Place the outlet tubing from both of the device's outlets into the waste beaker. Now, set the flow ratio for sample to sheath buffer to one to 10 by setting the flow rate of the sample syringe to 120 microliters per minute and the sheath syringe to 1, 200 microliters per minute. Run the device for one and a half minutes to give the flow rate a chance to stabilize.
Use a high speed camera to confirm the presence of inertially focused cells near the channel inner wall under bright field with phase contrast. Once steady state flow is achieved, and the device is running correctly, position the outlet tubes into different vials to collect separate eluents from the cell outlet and waste outlet. This device is able to correctly sort a labelled suspension of THP-1 monocytic cells from fluorescent silica nanoparticles.

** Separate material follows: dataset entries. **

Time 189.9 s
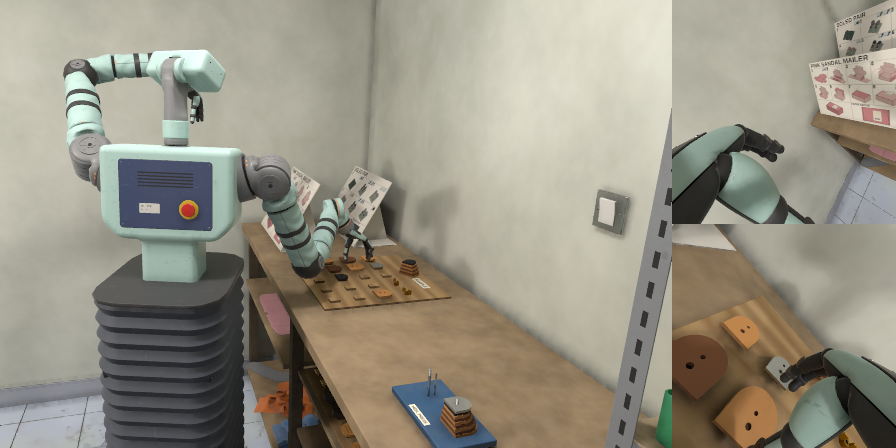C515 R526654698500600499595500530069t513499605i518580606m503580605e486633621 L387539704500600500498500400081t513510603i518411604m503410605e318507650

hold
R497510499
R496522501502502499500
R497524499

High separation efficiencies were obtained as confirmed by both high speed imaging and flow cytometry analysis. The single step purification strategy enables continuous recovery of a labelled suspension and adherent cells that are suspended in fresh buffer solution without the need for centrifugation. The device is capable of high efficiency separation with both silica and PLGA nanoparticles and can separate up to 10 million cells per milliliter with the same high efficiency.
After watching this video, you should have a good understanding of how to label cells with nanoparticles. And how to purify the labelled cells by removing excess unbound particles using our specialized microfluidic device.